The Melting Ice Caps Interview
by Aug Stone

David Shah and I sat down at his dining table after I added some guitar to his then
soon-to-be single, “Mise En Scene.” Beverages consumed: David—2 chamomile teas,
Aug—2 Earl Greys.

Aug: How did the Melting Ice Caps begin?

David: I suppose it was towards the tail end of Luxembourg…umm…oh I can’t explain what Luxembourg was (laugh) …people can find out for themselves or perhaps they already know. I just started experimenting with being able to write and record a song at home on my own, rather than taking it to other people, just to see whether I could really. And that was maybe even 2, 3 years ago now, something like that. And I kind of enjoyed being autonomous, I suppose. And then I started gradually getting a bit better at it. I mean I’m still not the world’s best arranger or anything but I’m getting more confident with using the technology, balancing sounds and finding sounds, and playing instruments basically (laughs). So it gradually became a bit more serious over time.
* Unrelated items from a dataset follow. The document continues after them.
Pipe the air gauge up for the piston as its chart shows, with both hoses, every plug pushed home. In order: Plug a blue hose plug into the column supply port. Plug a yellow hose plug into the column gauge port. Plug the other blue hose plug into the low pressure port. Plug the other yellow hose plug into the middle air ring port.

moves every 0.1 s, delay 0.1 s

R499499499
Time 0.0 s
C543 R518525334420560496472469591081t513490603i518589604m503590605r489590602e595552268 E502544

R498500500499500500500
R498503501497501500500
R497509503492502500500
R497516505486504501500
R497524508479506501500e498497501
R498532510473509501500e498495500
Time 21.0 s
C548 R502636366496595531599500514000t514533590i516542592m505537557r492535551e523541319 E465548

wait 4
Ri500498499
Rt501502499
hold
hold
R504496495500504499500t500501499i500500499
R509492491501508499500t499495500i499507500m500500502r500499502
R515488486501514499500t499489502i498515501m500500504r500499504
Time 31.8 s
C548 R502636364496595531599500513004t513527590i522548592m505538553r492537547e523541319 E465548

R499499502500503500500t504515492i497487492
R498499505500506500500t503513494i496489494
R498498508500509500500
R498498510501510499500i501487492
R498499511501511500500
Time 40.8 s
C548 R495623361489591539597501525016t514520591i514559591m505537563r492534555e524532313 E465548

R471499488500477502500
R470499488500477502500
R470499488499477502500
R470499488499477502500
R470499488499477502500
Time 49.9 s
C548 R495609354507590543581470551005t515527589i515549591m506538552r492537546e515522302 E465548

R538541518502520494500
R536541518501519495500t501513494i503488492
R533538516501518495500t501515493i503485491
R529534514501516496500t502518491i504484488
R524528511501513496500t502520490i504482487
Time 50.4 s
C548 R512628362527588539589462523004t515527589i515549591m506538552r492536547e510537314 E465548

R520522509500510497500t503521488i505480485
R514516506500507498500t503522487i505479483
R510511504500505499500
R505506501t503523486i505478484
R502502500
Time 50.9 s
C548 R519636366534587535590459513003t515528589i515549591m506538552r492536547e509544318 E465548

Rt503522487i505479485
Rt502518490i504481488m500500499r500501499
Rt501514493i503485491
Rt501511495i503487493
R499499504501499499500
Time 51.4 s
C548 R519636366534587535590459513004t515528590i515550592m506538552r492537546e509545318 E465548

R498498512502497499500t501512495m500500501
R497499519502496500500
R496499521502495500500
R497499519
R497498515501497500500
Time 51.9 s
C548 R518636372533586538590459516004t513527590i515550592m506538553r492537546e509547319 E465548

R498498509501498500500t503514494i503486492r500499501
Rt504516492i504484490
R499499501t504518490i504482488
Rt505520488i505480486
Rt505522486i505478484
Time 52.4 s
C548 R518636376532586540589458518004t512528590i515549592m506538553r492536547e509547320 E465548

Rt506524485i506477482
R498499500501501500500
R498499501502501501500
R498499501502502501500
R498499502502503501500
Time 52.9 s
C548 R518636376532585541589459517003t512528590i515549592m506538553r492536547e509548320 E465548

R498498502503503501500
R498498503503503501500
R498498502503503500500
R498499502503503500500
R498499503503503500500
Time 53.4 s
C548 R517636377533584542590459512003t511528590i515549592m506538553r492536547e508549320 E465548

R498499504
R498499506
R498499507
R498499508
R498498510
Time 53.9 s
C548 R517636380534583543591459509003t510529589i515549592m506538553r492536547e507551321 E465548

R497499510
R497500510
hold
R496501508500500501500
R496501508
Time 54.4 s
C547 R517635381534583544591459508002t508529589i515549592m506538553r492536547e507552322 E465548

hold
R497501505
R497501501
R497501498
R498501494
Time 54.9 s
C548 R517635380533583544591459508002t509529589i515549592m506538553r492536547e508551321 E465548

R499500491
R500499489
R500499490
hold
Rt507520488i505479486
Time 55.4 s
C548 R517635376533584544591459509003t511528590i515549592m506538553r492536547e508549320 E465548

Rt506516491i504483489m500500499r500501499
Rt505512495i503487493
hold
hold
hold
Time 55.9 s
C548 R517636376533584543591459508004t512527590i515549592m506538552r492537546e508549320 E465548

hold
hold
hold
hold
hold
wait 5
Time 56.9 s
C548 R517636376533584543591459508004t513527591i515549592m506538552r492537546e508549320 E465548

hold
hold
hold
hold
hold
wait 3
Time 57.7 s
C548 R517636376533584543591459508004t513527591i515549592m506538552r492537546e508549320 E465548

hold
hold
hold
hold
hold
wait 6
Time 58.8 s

And then of course when Luxembourg finished it was the obvious thing for me to do, to put more time into The Ice Caps.

Aug: What were the first Ice Caps songs?

David: Well, I did this solo gig a few years ago [The H Bird single release party at The Betsey Trotwood, September 18th, 2006] which you could perhaps look on as being the first Ice Caps gig, though it wasn’t called The Ice Caps at the time. And there I played “Hard To Get” and I played “Don’t Say A Word”, so in a way they were the first songs…the first ones that were given a public airing. And that then was the first single. [Also played Kirsty MacColl’s “We’ll Never Pass This Way Again” at that first gig.]

Aug: Any thoughts on Luxembourg now that it’s all over?

David: Well it was fantastic and it still is fantastic and that’s it really, there’s not that much more to say. It was a great band and I’m thrilled that I had that but, you know, things change, things move on, things end. Yeah, now the world has The Ice Caps, it has Jonny Cola, it has Rob’s stuff, it has New Royal Family and all the rest of it.

Aug: One thing I’ve always liked about your lyrics, and which I think is true of all great lyricists, is that you have your own vocabulary, words that are unmistakably yours and definitely not run of the mill in a pop song. Anything to say about this? Whose lyrics do you like?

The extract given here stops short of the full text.